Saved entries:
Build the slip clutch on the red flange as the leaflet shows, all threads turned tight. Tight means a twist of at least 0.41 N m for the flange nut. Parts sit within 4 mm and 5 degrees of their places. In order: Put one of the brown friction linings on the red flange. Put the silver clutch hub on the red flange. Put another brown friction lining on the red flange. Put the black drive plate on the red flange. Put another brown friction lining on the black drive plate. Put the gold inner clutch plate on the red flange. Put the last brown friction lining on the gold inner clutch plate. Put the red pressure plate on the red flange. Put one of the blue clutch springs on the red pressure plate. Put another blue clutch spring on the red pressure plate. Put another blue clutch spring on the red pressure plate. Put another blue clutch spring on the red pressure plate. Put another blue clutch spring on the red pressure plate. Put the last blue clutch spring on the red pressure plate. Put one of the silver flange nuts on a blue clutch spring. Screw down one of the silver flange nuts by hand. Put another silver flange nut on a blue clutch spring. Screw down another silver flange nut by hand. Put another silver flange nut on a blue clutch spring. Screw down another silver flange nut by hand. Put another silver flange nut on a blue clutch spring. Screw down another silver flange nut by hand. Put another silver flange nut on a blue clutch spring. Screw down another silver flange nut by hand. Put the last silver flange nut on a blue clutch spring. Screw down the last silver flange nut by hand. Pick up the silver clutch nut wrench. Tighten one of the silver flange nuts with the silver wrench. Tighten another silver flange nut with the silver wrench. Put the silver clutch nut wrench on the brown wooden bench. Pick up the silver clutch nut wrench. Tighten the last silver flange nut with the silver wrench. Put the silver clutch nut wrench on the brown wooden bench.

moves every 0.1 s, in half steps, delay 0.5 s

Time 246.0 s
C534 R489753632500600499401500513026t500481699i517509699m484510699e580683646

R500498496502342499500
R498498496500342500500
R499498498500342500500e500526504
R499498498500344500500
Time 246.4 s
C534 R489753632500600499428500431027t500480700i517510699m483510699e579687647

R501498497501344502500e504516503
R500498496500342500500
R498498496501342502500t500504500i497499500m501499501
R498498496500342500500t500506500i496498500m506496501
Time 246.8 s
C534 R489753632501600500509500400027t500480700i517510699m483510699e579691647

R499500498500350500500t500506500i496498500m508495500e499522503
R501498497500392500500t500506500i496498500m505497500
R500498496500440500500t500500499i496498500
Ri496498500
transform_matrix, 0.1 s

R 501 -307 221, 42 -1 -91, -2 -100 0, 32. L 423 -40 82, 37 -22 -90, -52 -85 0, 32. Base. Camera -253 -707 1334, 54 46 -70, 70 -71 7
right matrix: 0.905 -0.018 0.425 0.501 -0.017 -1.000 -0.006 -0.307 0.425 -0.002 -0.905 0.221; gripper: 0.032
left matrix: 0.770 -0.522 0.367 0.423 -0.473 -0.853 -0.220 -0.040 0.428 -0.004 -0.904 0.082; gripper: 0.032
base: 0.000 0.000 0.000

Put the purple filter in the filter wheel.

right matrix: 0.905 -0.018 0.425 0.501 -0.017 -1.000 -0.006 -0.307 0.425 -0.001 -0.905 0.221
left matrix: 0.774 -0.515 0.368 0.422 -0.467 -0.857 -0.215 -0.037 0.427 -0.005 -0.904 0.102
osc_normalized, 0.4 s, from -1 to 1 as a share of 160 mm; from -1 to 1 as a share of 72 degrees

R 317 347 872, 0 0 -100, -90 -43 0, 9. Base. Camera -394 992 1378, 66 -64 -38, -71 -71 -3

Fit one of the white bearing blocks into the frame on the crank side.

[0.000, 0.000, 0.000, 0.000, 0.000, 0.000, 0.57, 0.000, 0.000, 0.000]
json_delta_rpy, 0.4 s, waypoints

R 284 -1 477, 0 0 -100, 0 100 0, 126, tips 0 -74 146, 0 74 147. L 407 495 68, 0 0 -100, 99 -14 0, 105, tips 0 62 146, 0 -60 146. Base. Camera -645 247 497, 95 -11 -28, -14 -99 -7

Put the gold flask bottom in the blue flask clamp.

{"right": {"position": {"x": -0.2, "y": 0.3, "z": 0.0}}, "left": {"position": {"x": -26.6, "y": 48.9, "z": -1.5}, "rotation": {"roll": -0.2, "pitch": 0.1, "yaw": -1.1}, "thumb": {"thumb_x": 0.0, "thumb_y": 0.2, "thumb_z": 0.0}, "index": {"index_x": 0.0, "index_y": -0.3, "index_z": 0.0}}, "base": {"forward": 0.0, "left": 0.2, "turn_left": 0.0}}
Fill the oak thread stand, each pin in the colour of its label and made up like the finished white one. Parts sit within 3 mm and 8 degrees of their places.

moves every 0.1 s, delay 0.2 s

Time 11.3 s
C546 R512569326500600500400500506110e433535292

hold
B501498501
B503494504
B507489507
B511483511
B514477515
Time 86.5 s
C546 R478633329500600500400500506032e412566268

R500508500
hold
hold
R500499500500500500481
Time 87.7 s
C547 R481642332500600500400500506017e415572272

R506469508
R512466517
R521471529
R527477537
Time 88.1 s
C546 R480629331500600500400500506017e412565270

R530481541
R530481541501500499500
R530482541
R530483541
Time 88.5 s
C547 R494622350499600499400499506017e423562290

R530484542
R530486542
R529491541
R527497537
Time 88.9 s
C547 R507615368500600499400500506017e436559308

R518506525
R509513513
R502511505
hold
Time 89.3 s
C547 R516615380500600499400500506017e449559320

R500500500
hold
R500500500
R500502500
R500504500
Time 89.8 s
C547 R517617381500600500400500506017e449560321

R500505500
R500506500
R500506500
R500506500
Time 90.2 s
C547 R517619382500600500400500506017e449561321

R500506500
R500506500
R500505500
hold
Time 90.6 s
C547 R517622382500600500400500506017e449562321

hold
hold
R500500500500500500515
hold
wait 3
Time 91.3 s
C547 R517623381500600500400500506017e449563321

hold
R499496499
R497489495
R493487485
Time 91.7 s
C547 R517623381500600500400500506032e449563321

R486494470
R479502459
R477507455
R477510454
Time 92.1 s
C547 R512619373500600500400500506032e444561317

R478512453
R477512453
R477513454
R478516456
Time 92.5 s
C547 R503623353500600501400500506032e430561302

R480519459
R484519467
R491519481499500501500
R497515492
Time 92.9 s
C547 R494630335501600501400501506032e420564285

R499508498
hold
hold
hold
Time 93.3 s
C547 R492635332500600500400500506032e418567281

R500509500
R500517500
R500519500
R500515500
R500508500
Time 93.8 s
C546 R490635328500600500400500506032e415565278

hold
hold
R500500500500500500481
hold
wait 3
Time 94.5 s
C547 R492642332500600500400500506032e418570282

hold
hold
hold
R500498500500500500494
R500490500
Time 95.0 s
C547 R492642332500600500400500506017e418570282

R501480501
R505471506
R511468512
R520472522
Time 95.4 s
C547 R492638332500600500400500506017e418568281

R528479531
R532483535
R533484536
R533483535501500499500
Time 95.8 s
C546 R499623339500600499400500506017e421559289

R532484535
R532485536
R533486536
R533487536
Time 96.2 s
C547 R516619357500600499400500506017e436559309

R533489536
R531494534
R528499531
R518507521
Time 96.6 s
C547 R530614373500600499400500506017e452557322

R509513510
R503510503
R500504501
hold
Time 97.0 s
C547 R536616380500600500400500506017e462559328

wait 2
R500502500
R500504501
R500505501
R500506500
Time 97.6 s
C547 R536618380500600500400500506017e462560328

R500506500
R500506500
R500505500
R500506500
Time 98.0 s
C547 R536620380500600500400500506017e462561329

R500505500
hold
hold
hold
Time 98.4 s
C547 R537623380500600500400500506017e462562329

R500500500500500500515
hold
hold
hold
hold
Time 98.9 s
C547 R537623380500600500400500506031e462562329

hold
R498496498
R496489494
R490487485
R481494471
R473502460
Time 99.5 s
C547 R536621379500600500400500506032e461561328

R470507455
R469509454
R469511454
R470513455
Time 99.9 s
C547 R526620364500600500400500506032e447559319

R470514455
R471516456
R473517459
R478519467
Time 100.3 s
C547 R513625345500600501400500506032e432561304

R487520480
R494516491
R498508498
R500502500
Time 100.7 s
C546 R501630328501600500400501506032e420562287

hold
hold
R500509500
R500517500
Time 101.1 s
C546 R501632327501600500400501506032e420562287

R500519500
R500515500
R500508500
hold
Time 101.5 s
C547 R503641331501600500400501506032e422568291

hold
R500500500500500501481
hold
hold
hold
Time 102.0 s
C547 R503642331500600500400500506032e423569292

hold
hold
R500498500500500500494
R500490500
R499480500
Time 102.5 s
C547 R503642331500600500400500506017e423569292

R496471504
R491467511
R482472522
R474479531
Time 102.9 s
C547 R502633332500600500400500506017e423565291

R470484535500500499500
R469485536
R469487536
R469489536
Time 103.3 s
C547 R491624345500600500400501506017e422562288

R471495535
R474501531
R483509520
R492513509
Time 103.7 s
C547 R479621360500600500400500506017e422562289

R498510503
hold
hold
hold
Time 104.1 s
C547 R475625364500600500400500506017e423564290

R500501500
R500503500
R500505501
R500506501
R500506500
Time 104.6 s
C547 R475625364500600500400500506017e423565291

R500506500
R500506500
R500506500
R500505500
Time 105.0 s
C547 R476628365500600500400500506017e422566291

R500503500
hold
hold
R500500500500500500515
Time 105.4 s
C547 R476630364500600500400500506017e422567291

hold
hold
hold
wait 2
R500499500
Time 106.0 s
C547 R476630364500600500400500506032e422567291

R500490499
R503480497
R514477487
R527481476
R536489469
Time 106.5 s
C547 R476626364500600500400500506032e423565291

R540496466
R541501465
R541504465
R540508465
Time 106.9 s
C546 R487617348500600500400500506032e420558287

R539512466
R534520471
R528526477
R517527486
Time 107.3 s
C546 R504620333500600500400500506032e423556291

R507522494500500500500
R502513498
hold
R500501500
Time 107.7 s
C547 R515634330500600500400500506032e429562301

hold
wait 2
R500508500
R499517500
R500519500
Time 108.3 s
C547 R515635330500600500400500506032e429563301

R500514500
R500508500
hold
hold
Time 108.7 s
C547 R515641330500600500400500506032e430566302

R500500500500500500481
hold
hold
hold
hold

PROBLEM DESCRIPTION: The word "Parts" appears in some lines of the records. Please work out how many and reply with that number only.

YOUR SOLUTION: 2